En apéritif, un Champagne Brut BSA, maison Deutz : un classique de chez classique. Nez tendre, brioché et fin, sur une note d’amertume de bel effet. Belle acidité de structure qui transparaît déjà, et que l’on retrouve en bouche. Longue rémanence sur la langue, laissant une impression complexe de rondeur et de fraîcheur. Très Bien ++
Avec le repas, un Meursault Limozin 2015, domaine Buisson-Battault : un nez « typique », grillé à la Coche-Dury, mais qui s’estompe doucement à l’aération. Pointe d’amers nobles salivant (et qui me font encore saliver en écrivant ce compte-rendu). Bouche construite sur une belle puissance maîtrisée, de beaux amers vibrant, une finesse qui balance entre un gras élégant et une puissance presque tannique. Finale qui dégage une grande énergie tellurique, une pointe saline en sus. Un très grand vin encore jeune, mais déjà apportant beaucoup de plaisirs. On en redemande. Excellent +

Confirmation une nouvelle fois de l’excellence de l’adresse tant pour l’accueil, le service et la cuisine d’Eric Buisset. Une valeur sûre en Normandie. Révélation avec une carte des vins qui recèle des « petites » appellations ou des découvertes dans les « grandes » régions viticoles, à des tarifs très doux.

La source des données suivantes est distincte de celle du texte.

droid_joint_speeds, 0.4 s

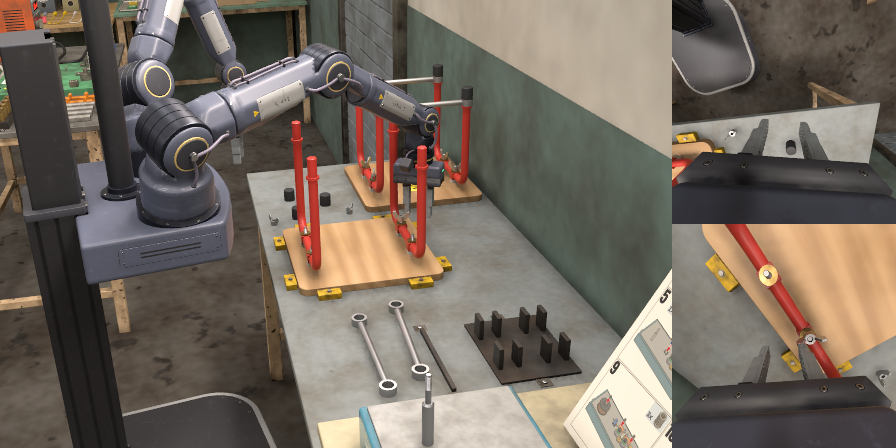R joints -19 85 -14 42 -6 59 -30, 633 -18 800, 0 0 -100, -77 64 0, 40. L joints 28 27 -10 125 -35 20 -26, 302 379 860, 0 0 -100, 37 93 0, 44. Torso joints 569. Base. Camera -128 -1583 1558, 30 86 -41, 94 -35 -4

Il est des endroits qui constituent un passage obligé, une tradition, une sorte de retour aux sources. Point d’ostentation, point d’orgueil démesuré, point de marketing … mais une assiette et une carte des vins toujours d’un grand niveau, servi par une équipe restreinte autour de Madame Buisset dont le mari officie en cuisine, pour notre plus grand plaisir. Nous y reviendrons.

Et pour finir, le soir, nous avons eu le droit à un magnifique coucher de soleil sur Elbeuf-city. Preuve quil fait toujours beau en Normandie.